Pandemic agent profile

To reach this conclusion, the researchers led by Amesh Adalja reviewed the literature and published reports on the characteristics of emerging infectious diseases, the pathogenic potential of a host of microorganisms: bacteria, fungi, prions, viruses, protozoa, etc.; interviewed more than 120 technical experts from academia, industry and government; and finally convened a meeting of a subset of these experts to discuss the preliminary analysis of the information gathered by the team. The result is a composite picture of the future pandemic agent.

Its mode of transmission, the team concluded, will most likely be respiratory. It will be contagious during the incubation period, before the onset of symptoms, or when infected individuals show only mild symptoms. Finally, it will require factors specific to the host population (e.g. people not immune to it) and other characteristics of intrinsic microbial pathogenicity (e.g. a low but significant case-fatality rate), all of which together greatly increase the spread of the disease and infection. Among the criteria, the researchers add that this pathogen is distinguished by the fact that no direct treatment or prevention method exists to date against it.

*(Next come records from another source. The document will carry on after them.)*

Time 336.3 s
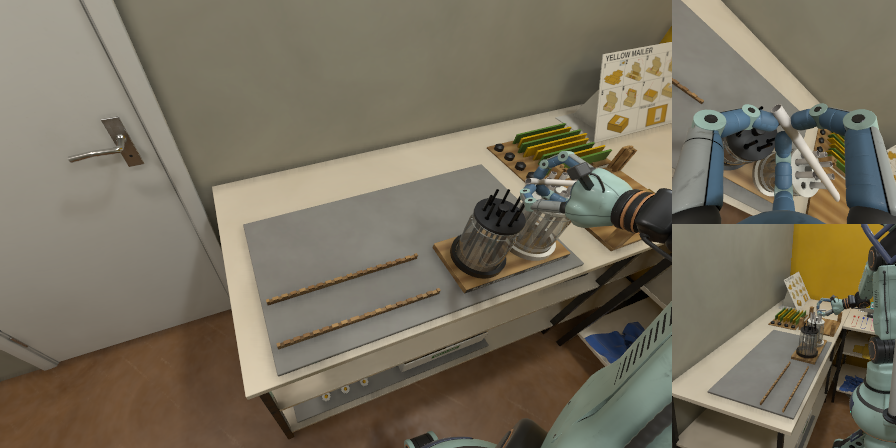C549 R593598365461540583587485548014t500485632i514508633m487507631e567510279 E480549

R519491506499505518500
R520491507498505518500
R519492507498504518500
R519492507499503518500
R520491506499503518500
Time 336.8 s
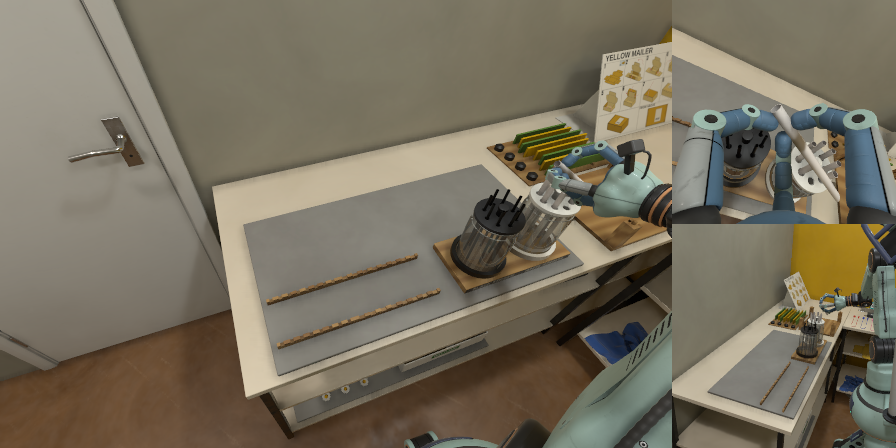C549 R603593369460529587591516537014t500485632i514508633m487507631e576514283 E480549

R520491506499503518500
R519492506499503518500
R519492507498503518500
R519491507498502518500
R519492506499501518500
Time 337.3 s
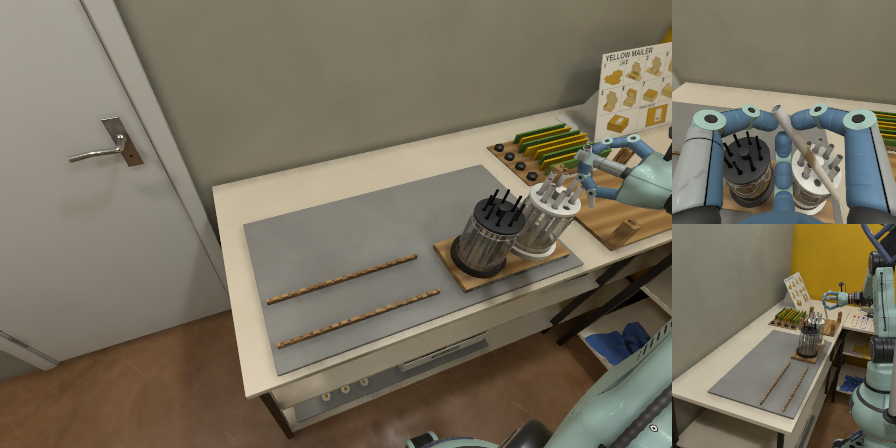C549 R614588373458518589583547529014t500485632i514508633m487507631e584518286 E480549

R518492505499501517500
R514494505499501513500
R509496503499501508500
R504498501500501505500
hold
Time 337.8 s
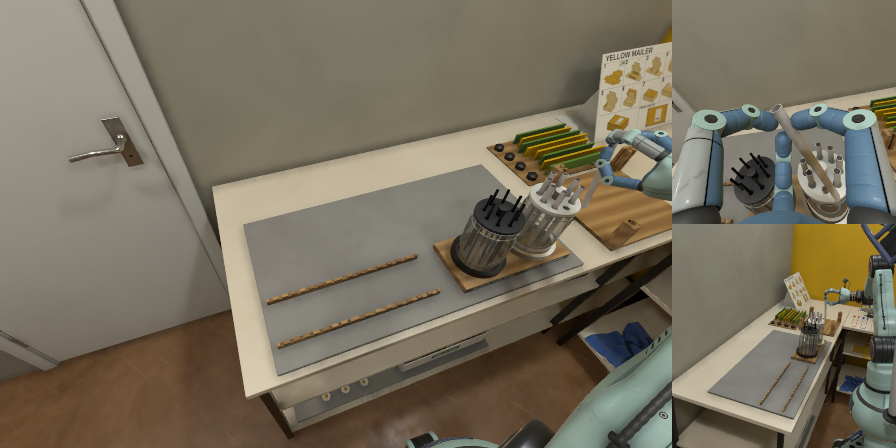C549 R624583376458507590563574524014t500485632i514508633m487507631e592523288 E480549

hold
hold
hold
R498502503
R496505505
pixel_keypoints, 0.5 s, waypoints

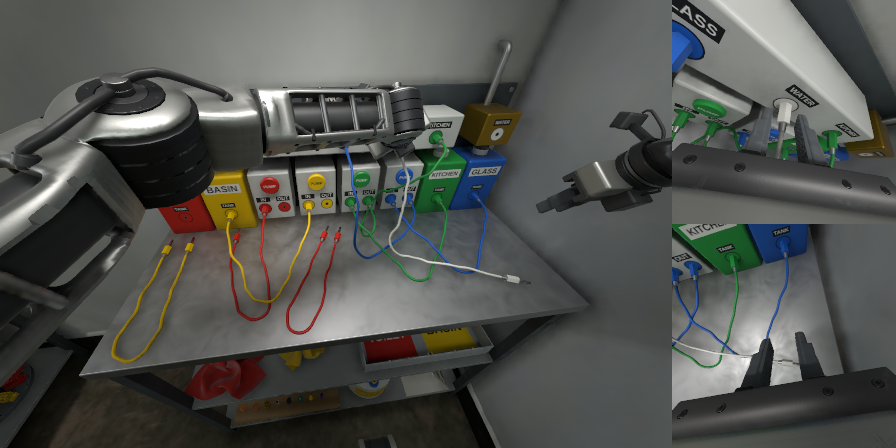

The great pandemic that is expected would therefore come from a virus that appears benign but mutates easily to acquire maximum harmfulness. In possession of this sketch, the authors of the report called for a different perspective in our strategies to fight epidemics. The mistake that many have made in recent years has been to focus on certain high-profile RNA viruses such as SARS, for example. As a result, no one was interested in viruses that were not being noticed. The researchers therefore recommended that surveillance of human infections caused by respiratory RNA viruses be made a high priority. Finally, the report called for increased priority for research on vaccines against respiratory RNA viruses, including a universal influenza vaccine.

Were these alerts by the scientists too late or did they go unheeded? The coronavirus on the front pages of newspapers and media around the world is looking more and more like the picture researchers had painted of the next vector of a global pandemic.